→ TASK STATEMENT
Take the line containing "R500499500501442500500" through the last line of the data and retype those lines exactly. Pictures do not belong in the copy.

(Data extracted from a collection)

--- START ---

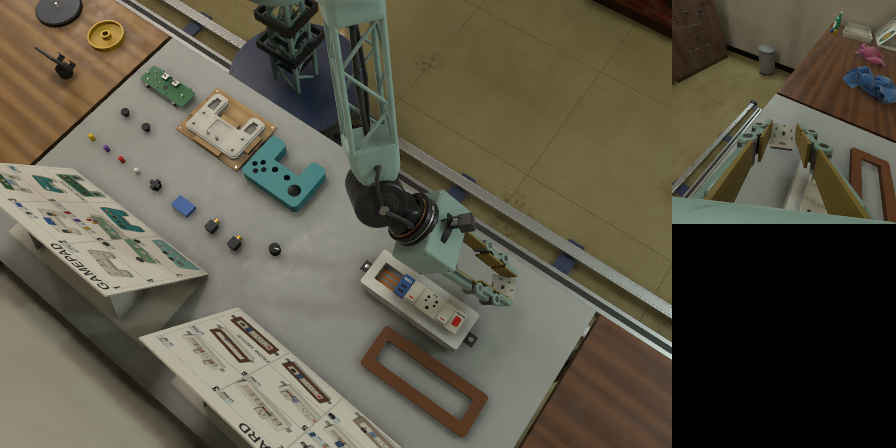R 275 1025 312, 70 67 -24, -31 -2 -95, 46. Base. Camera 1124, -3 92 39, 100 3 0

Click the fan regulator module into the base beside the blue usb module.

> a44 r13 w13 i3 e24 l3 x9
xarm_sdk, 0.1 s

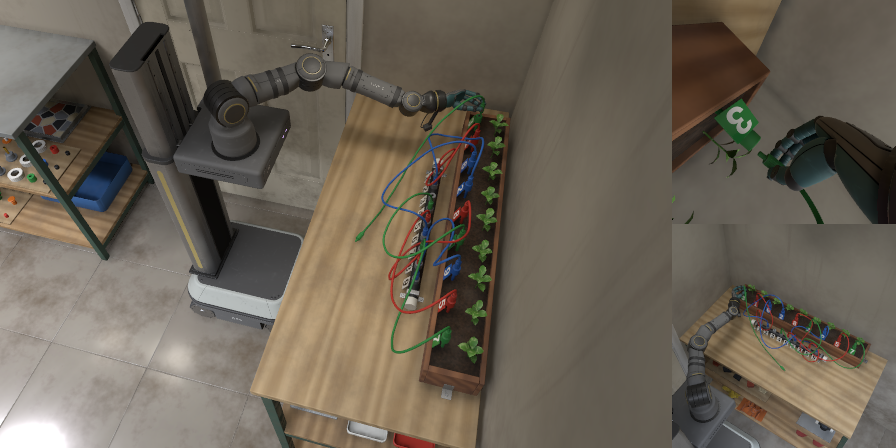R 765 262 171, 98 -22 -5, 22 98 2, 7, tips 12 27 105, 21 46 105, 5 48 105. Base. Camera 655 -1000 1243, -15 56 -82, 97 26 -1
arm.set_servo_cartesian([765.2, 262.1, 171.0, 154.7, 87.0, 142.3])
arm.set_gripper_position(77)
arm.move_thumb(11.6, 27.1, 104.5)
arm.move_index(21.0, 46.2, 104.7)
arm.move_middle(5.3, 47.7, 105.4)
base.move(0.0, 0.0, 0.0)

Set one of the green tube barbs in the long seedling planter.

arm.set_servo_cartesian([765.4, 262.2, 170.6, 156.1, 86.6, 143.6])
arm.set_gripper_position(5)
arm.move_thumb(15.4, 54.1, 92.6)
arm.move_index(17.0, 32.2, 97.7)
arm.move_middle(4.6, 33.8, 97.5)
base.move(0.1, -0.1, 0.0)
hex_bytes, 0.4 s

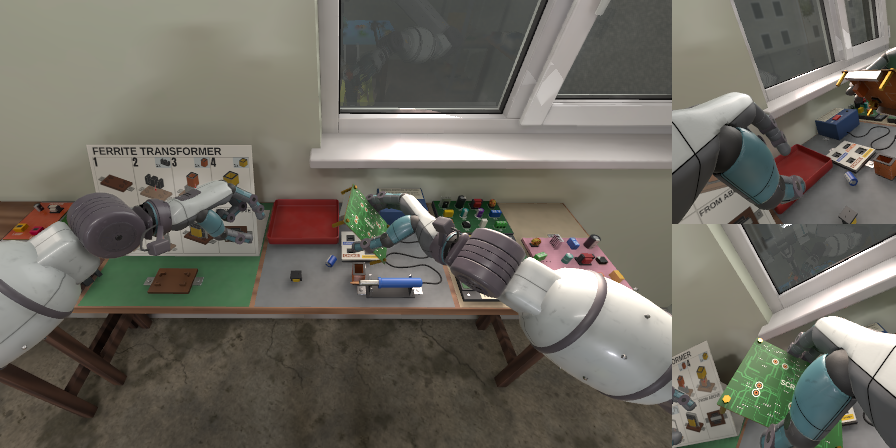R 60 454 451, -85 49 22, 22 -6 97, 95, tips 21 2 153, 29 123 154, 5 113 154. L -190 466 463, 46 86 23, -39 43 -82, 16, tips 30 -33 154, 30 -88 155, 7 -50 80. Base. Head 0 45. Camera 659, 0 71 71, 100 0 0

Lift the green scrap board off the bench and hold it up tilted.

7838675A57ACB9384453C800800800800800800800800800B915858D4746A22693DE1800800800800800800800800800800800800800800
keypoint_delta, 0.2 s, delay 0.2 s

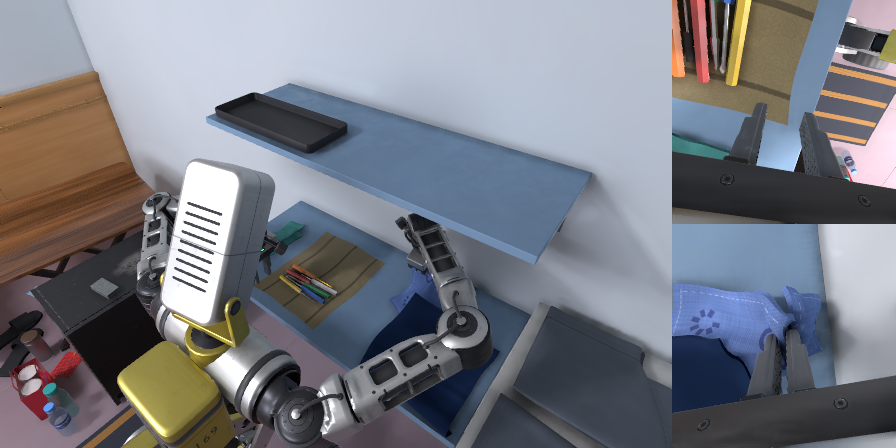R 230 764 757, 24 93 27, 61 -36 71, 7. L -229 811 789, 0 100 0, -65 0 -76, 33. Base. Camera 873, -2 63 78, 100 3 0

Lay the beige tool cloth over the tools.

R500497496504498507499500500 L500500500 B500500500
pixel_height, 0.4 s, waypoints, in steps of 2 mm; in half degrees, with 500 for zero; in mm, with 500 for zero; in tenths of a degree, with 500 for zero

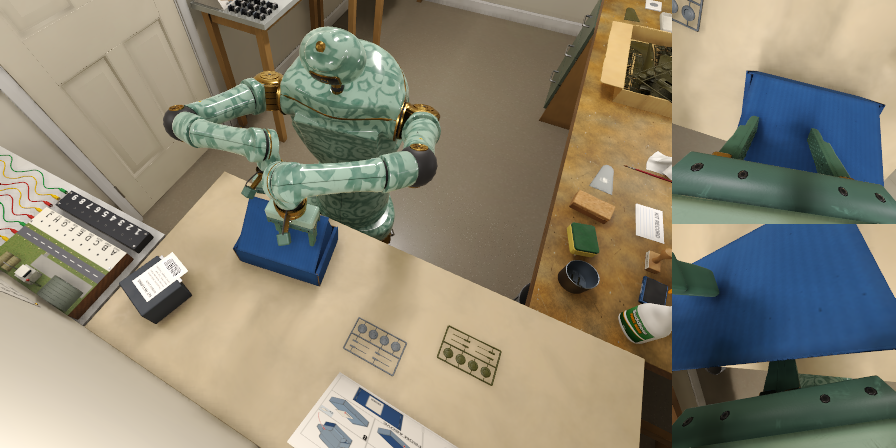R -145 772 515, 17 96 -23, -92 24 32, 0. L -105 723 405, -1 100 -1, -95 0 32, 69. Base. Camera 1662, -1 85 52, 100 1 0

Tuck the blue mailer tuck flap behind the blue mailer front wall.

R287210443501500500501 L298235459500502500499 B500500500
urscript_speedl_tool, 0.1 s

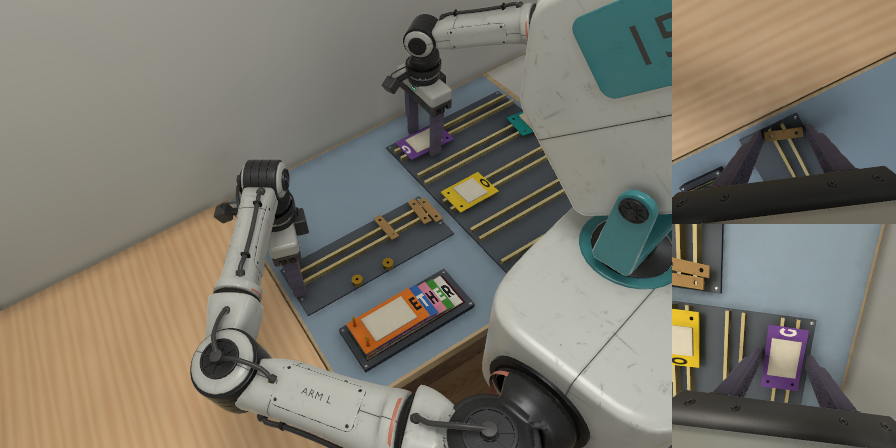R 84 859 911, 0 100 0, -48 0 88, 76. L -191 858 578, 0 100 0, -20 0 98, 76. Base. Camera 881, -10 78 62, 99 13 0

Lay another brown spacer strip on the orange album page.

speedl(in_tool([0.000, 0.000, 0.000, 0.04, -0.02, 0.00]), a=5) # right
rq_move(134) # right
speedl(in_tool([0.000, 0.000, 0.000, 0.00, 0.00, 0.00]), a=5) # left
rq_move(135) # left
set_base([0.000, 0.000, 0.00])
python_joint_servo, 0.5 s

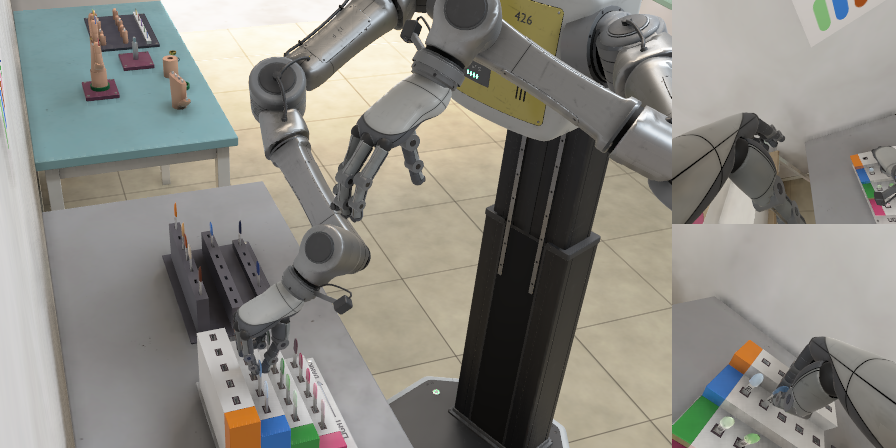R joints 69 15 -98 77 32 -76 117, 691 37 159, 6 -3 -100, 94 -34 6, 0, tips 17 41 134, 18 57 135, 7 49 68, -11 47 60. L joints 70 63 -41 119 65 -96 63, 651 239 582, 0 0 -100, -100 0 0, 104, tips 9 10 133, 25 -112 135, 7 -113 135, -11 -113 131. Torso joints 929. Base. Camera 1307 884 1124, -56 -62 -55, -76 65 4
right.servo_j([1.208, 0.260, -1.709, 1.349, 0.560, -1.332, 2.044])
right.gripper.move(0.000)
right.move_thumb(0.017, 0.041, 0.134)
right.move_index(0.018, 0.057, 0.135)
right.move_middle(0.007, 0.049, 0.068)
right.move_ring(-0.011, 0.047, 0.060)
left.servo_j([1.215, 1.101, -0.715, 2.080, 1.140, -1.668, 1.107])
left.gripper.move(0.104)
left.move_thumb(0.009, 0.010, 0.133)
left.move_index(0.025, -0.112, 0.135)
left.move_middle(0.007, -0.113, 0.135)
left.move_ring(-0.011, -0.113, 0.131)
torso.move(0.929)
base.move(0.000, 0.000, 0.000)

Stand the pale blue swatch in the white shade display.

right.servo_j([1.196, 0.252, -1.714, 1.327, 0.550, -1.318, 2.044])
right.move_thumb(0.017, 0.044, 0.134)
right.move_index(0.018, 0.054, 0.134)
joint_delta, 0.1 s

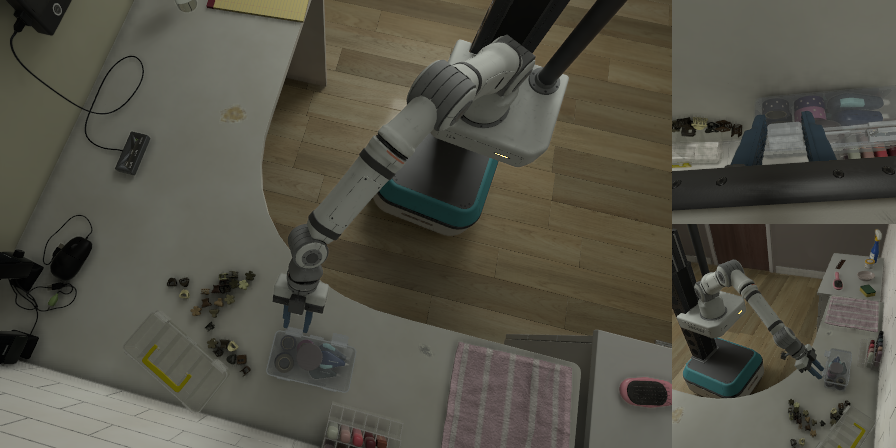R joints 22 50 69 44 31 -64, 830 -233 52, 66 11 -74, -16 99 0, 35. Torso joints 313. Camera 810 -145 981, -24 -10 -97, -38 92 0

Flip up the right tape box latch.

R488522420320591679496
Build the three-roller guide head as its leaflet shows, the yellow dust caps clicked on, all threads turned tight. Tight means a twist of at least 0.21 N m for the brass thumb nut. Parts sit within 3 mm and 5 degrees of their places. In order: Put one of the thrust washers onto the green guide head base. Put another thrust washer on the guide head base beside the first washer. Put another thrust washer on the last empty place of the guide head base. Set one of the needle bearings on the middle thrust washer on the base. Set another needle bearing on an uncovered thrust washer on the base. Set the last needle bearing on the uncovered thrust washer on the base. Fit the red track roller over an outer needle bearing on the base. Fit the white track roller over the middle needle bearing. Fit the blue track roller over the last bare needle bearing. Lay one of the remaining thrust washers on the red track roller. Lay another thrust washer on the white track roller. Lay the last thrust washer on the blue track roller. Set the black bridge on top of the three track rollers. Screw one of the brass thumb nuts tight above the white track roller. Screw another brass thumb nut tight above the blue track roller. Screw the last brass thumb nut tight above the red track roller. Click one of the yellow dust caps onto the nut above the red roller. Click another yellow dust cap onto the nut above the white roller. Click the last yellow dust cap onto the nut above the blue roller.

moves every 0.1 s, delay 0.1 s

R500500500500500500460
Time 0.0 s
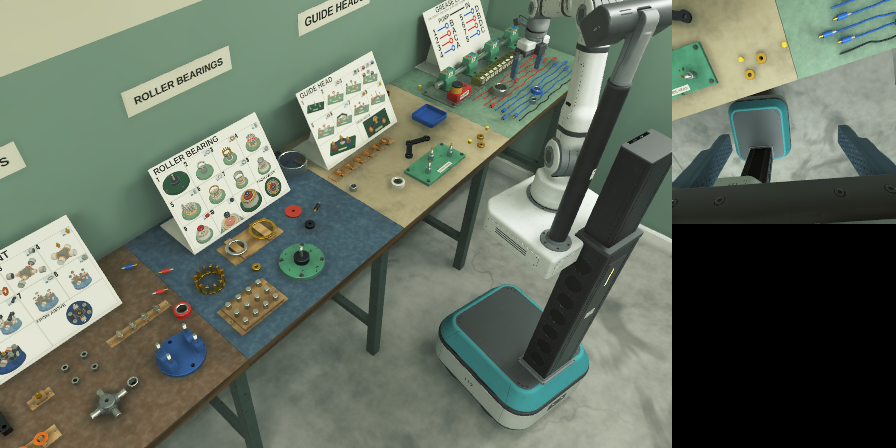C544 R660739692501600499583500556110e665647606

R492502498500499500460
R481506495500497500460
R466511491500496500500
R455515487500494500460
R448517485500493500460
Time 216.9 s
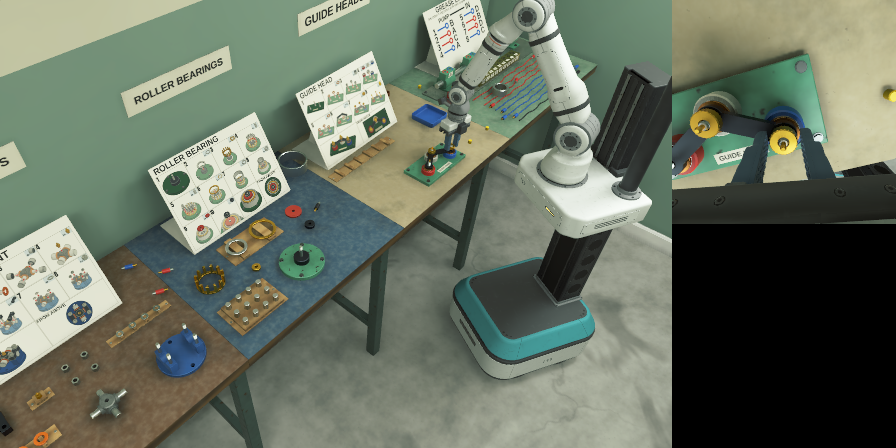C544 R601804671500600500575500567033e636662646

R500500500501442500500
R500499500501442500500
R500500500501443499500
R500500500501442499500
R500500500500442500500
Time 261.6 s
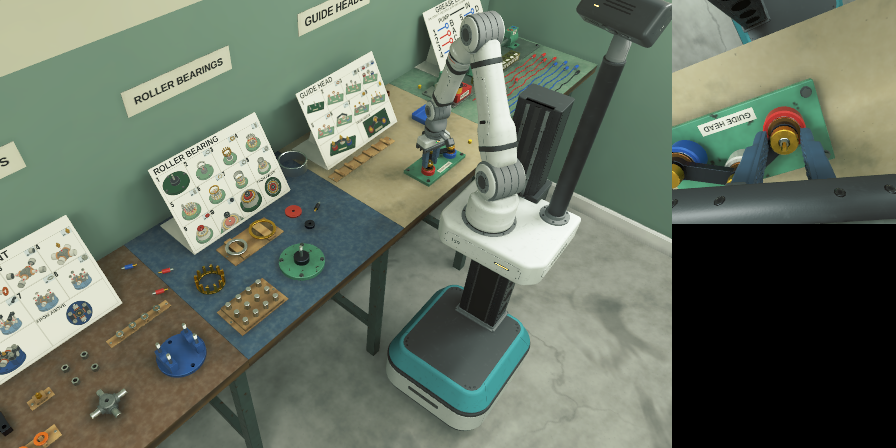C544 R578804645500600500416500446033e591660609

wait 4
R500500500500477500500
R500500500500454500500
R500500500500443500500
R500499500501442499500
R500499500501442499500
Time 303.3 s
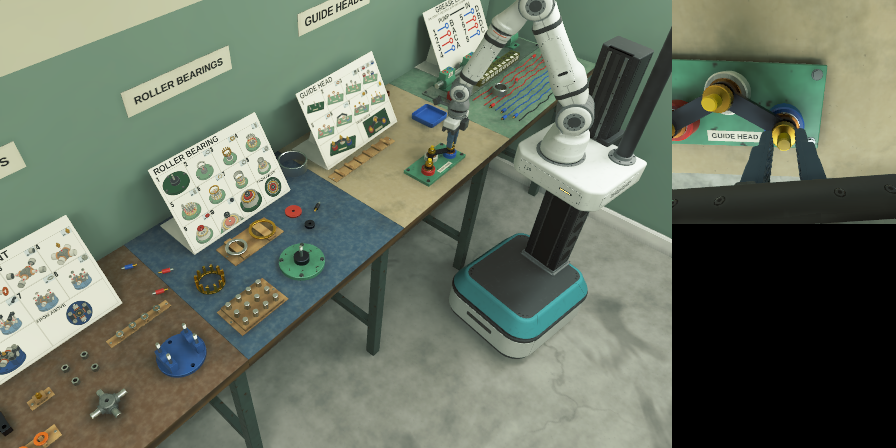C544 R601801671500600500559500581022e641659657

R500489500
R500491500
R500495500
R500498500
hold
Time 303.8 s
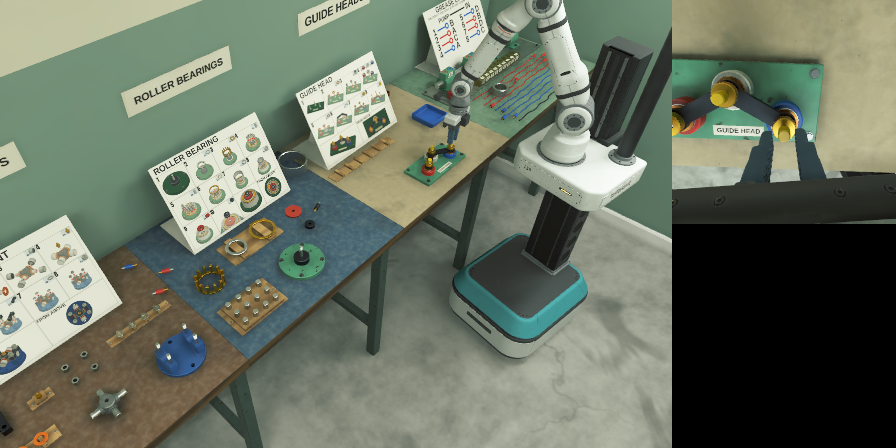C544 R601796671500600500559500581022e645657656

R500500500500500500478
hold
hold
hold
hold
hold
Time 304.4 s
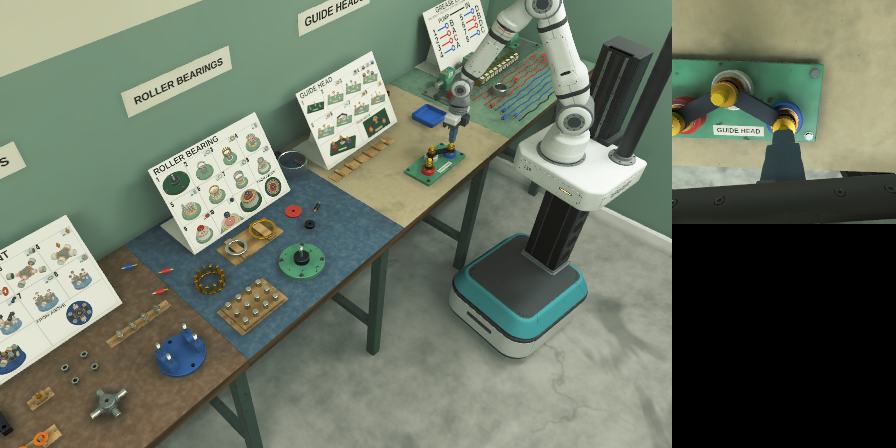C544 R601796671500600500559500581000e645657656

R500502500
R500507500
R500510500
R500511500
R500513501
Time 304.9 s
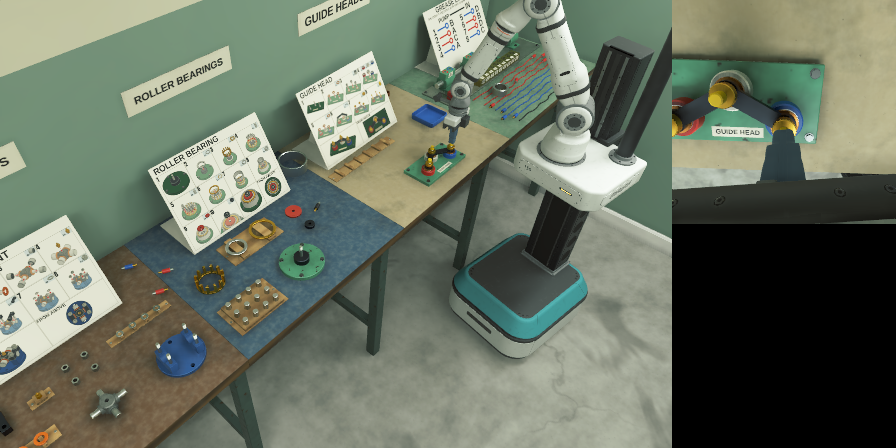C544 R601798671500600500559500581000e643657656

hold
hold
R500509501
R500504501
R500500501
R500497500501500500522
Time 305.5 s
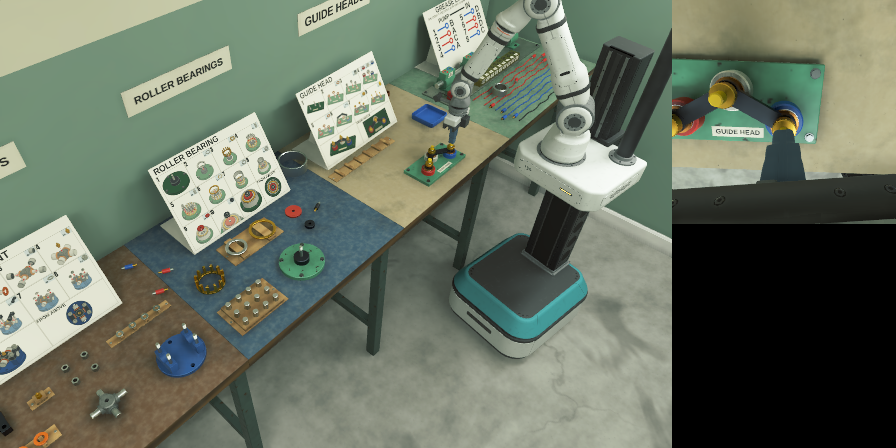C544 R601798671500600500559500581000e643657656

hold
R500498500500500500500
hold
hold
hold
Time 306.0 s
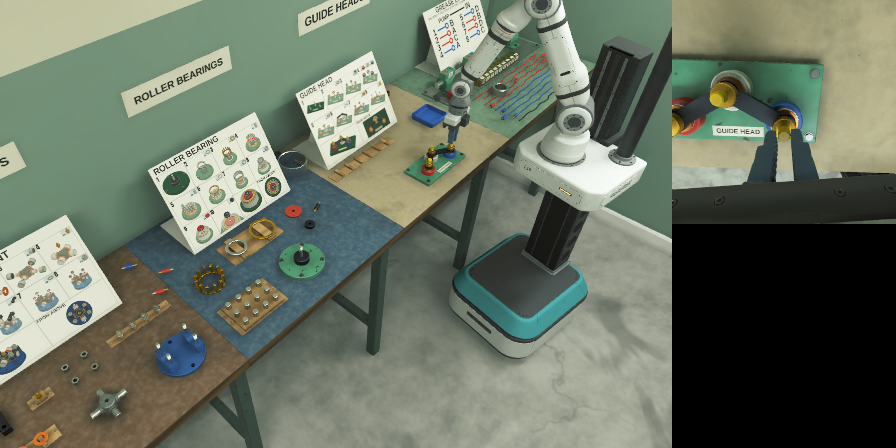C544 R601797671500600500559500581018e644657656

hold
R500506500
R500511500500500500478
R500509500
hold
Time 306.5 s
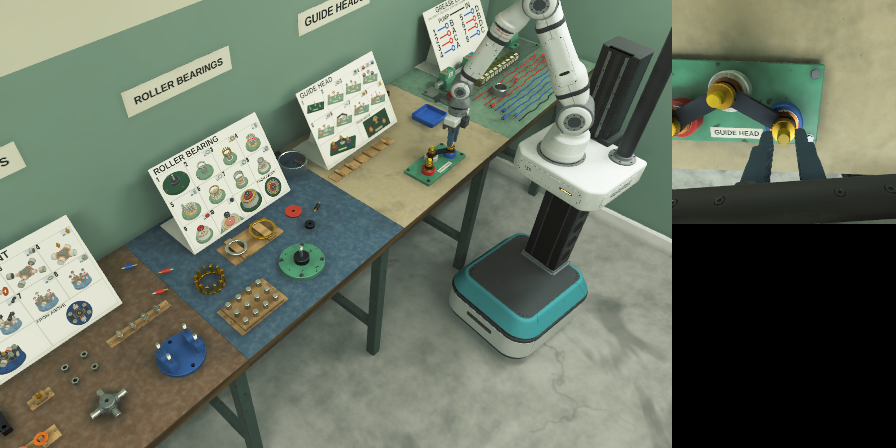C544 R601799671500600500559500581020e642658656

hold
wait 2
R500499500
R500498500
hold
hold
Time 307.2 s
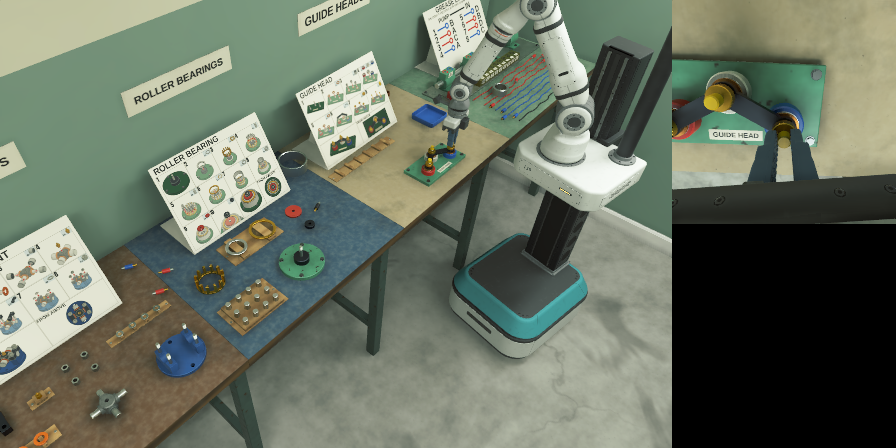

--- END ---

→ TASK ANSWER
R500499500501442500500
R500500500501443499500
R500500500501442499500
R500500500500442500500
Time 261.6 s
C544 R578804645500600500416500446033e591660609

wait 4
R500500500500477500500
R500500500500454500500
R500500500500443500500
R500499500501442499500
R500499500501442499500
Time 303.3 s
C544 R601801671500600500559500581022e641659657

R500489500
R500491500
R500495500
R500498500
hold
Time 303.8 s
C544 R601796671500600500559500581022e645657656

R500500500500500500478
hold
hold
hold
hold
hold
Time 304.4 s
C544 R601796671500600500559500581000e645657656

R500502500
R500507500
R500510500
R500511500
R500513501
Time 304.9 s
C544 R601798671500600500559500581000e643657656

hold
hold
R500509501
R500504501
R500500501
R500497500501500500522
Time 305.5 s
C544 R601798671500600500559500581000e643657656

hold
R500498500500500500500
hold
hold
hold
Time 306.0 s
C544 R601797671500600500559500581018e644657656

hold
R500506500
R500511500500500500478
R500509500
hold
Time 306.5 s
C544 R601799671500600500559500581020e642658656

hold
wait 2
R500499500
R500498500
hold
hold
Time 307.2 s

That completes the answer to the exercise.